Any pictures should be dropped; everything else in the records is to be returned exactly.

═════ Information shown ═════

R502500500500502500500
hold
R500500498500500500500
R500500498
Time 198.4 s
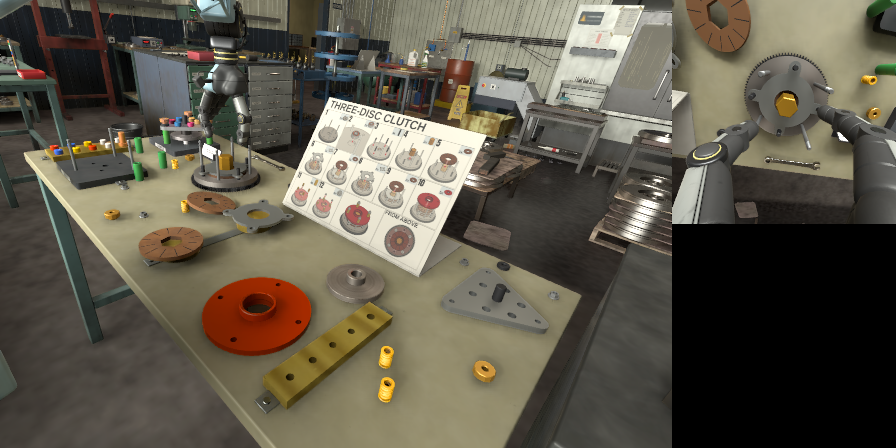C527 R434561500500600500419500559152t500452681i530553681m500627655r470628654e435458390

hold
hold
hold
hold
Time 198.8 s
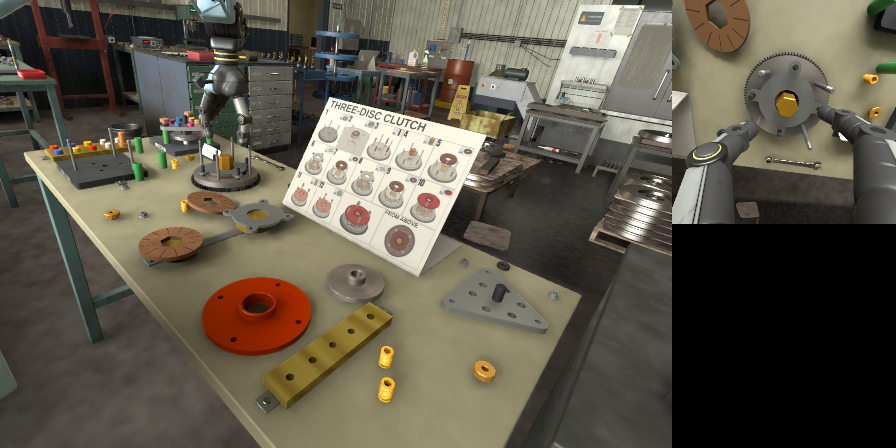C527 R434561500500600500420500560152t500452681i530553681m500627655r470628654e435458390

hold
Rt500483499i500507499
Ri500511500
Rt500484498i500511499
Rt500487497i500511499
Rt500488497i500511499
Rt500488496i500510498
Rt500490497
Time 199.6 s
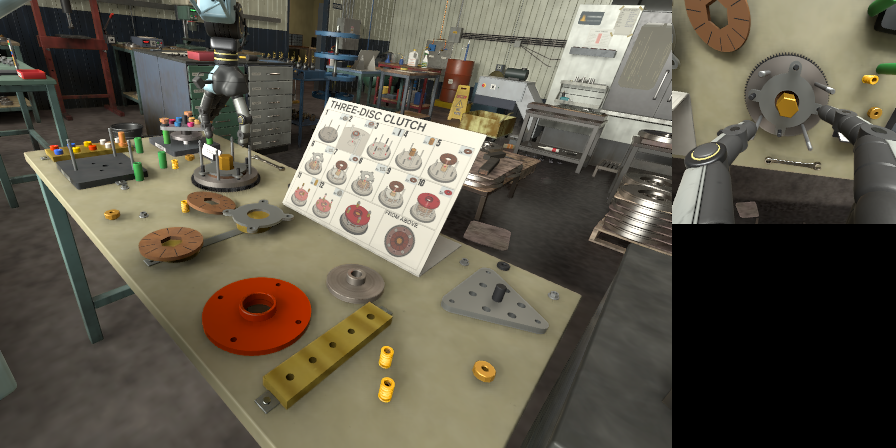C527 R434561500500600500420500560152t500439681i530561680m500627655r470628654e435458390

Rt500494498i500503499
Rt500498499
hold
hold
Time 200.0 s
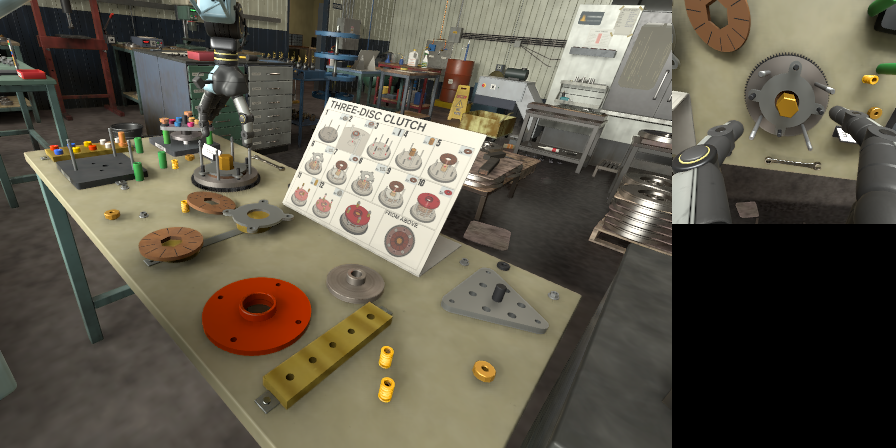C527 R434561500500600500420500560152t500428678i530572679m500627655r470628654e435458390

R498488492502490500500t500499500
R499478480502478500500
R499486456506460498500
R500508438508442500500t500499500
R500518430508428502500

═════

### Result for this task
R502500500500502500500
hold
R500500498500500500500
R500500498
Time 198.4 s
C527 R434561500500600500419500559152t500452681i530553681m500627655r470628654e435458390

hold
hold
hold
hold
Time 198.8 s
C527 R434561500500600500420500560152t500452681i530553681m500627655r470628654e435458390

hold
Rt500483499i500507499
Ri500511500
Rt500484498i500511499
Rt500487497i500511499
Rt500488497i500511499
Rt500488496i500510498
Rt500490497
Time 199.6 s
C527 R434561500500600500420500560152t500439681i530561680m500627655r470628654e435458390

Rt500494498i500503499
Rt500498499
hold
hold
Time 200.0 s
C527 R434561500500600500420500560152t500428678i530572679m500627655r470628654e435458390

R498488492502490500500t500499500
R499478480502478500500
R499486456506460498500
R500508438508442500500t500499500
R500518430508428502500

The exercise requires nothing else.